The reason is that this editorial material is often interpreted as investment advice by the public, which is encouraged to adopt a hypersensitivity to daily price movements and a reliance on myriad baseless assumptions. As we do not constantly check the price of our house, car, or jewelry every minute of every day and rush to buy or sell these assets as soon as their price changes by a mere few percentage points, why do we apply this sentiment to the financial instruments we hold?
As an investor in a stock, you are a partial owner of a company, nothing more and nothing less. When you begin to trade in and out of positions based on news reports and analyst predictions, you become a gambler. As more investors are adopting active trading strategies to seek higher returns, they may unknowingly be exposing themselves and their portfolios to greater volatility and risk of loss.
2. Financial information presented through major news sources is outdated.
Aside from the sheer volume of information being made available by the media, it is also important to consider that the market insights provided to consumers by financial news media are often woefully outdated. As an example, one morning earlier this year I watched the price of a well-known stock drop in value precipitously. At the time I was watching the market very closely and monitored two major news networks for any news pertaining to this security. Nothing was reported about the company until after the market closed in the evening, which meant that the professional traders and market makers had made their moves roughly eight hours before the general public was made aware of the situation. As a result, a novice investor hoping to trade on this information when the market reopens the next day faces a significant risk of making a losing trade.
3. Financial commentators may have conflicting interests.
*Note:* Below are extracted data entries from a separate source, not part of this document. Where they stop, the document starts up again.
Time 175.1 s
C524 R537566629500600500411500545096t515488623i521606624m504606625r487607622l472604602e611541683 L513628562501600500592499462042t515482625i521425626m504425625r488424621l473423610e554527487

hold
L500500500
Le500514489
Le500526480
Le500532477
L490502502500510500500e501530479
Investors must consider the motives of financial analysts who work for the major investment firms and make predictions through mass media outlets. Their appearances are often presented as public service announcements in which the commentator purports to be “warning” or “helping people plan for the future”. Before believing this notion, one must keep in mind that many of these firms trade for their own proprietary accounts, meaning that they are investing their own money aside from the investments they make on behalf of their clients. In many cases, these institutions can generate higher profits by trading for themselves. As a result, a financial analyst from a large firm may be disseminating opinions that benefit the firm’s trading positions at the expense of those investors relying on this information.
Need a stock to go down? Predict that the company is going out of business as it has not been as innovative and successful in establishing themselves as a brand leader. Need the same stock to go up? Mention that you believe it is a great company that is sure to endure these difficult economic times and take a dominant role in the market. Sound familiar? It should, because these statements are made every day with absolutely no accountability as to the final outcome. This is a win-win situation because the news station is able to fill time while the investment firm and their analyst receive publicity. The only loser in this equation is the average investor who might trade on this information without the financial or economic understanding needed to make informed investment decisions.
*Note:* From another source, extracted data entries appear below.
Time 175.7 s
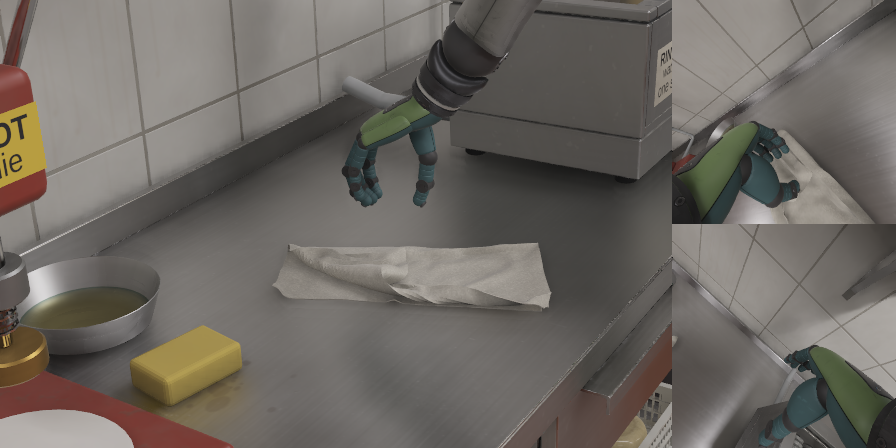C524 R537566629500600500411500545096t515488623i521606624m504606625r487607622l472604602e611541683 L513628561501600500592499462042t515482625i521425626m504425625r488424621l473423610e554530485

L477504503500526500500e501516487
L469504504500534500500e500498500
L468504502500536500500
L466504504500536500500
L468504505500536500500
Let’s illustrate this point with an example. Suppose that ABC Investment Company is looking to capitalize on the appreciation in the price of Commodity X. First, ABC proceeds to acquire large quantities of this commodity. Whenever possible, complex trading techniques are used to mask the total volume of transactions and the identity of the purchaser. This makes it more difficult for the other market participants to identify the strategy at play.
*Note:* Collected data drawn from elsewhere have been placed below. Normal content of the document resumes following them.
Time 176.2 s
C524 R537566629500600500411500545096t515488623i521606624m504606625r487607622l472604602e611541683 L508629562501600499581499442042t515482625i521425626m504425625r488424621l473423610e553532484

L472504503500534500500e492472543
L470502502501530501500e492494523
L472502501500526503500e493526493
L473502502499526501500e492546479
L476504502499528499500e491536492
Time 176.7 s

Once an adequate amount of Commodity X has been purchased, the focus shifts to a public relations campaign consisting of analyst commentary, revised ratings on Commodity X, and editorials touting the benefits of the commodity to the general public. This usually generates a substantial amount of interest in a security and influences new investors to purchase the commodity at ever rising prices.
When ABC reaches a predetermined profit level from the increased price of Commodity X, it is now time to sell the investment. If the volume of transactions is significant enough, this sale will cause the price of the commodity to drop significantly. This is usually done after the market is closed so that the average investor is unable prevent losses. Additionally, stop-losses fail to trigger sales as the market is no longer open. This, in turn, generates tremendous profits for ABC Investment Company while many other investors lose money. While this scenario is highly simplified, the fact remains that market makers can easily use news outlets to gain an advantage in the markets.
4. Advantages in the markets arise only when you have information that other market participants don’t have.
Modern investors need to understand that the biggest advantage one can gain in the markets is information. This information needs to be reliable and put into action before other market participants have an opportunity to act on it. As such, broadcasting actionable financial data to the public puts all market participants on an even playing field, thereby rendering the data practically worthless. Accordingly, it is important to consider the source of financial commentary and identify the parties which will most benefit from a particular transaction. In today’s markets, however, this has become increasingly difficult as the financial and media sectors have become so closely linked.
5. The media and financial service industries have become interconnected.
As financial institutions become more consolidated and powerful, news organizations are less likely to speak out against them as they risk losing access to well-known investment firms and analysts. This is disadvantageous to investors as they often must look elsewhere for unbiased and reliable financial and economic information. Searching for such information is becoming increasingly more difficult because the major firms have realized the power of social media and have begun to influence bloggers and commentators to represent them in their work. This influence may be disclosed in some cases, but concealed in others to maintain the appearance of sincerity.
It is also important to remember that news organizations themselves have shareholders whom they must answer to. These companies are often invested in by institutional investors and large funds operated by well-known global investment companies. As such, the financial information offered by major news sources may be biased and filtered to accommodate the needs of powerful and influential market participants.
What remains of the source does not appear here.